最近的研究已将肥胖相关的脂质环境视为2型糖尿病中M1巨噬细胞极化的潜在原因。但是，具体的监管机制仍不清楚。在这里，我们调查了组蛋白甲基转移酶G9a在2型糖尿病脂质诱导的M1巨噬细胞极化中的作用和分子机制。

方法

我们使用饱和脂肪酸棕榈酸酯诱导巨噬细胞极化，并进行实时PCR，蛋白质印迹，流式细胞术和CHIP分析，以研究G9a的功能和分子机制。
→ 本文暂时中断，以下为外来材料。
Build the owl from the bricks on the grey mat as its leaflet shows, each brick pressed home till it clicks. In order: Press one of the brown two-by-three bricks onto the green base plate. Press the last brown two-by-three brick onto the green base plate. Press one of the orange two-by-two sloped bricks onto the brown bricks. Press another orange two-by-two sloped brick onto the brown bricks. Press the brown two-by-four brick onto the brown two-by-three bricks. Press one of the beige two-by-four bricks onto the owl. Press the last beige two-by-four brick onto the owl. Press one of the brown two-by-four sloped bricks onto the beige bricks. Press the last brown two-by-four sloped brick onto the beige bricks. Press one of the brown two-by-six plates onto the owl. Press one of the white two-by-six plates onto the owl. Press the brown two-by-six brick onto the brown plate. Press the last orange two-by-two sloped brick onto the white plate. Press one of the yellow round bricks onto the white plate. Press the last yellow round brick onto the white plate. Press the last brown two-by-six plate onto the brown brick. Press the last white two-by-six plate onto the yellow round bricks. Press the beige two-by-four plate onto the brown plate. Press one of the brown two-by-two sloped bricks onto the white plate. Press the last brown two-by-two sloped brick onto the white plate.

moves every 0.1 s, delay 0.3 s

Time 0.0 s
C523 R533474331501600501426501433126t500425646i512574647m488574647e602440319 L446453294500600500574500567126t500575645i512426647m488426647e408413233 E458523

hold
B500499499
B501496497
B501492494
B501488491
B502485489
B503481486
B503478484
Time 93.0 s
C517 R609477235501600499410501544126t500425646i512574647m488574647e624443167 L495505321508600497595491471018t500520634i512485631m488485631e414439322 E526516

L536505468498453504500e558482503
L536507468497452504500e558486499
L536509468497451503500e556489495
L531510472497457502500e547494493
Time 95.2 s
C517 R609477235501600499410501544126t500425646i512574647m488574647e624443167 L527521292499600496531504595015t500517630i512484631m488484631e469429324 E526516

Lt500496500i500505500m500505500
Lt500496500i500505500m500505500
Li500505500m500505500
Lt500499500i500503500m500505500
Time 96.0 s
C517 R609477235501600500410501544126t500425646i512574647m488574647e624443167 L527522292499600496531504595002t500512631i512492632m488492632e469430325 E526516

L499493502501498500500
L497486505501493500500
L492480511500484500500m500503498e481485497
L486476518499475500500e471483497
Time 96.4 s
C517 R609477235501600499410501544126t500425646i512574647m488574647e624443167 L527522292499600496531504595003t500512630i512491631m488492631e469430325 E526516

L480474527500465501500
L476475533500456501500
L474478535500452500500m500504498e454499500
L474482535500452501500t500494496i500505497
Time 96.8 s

此外，我们从187位2型糖尿病患者和68位健康个体中分离了外周血单核细胞（PBMC），并分析了G9a的表达水平。

结果

棕榈酸酯处理可诱导巨噬细胞M1极化，并降低G9a的表达。G9a的缺乏可能促进棕榈酸酯诱导的M1巨噬细胞极化，而过表达G9a则明显抑制了这一过程。同时，我们观察到G9a对内质网应激的调节作用，这可能有助于M1巨噬细胞。此外，我们确定了脂肪酸转运蛋白CD36为G9a的潜在目标。依赖于甲基转移酶活性，G9a可以负调控棕榈酸酯诱导的CD36的表达。CD36抑制剂SSO可以显着减弱G9a对M1巨噬细胞极化和内质网应激的调节作用。重要的是，G9a减少并抑制了2型糖尿病患者PBMC中的CD36和M1巨噬细胞基因。

结论

我们的研究表明，G9a通过负调节CD36在脂质诱导的M1巨噬细胞极化中起关键作用。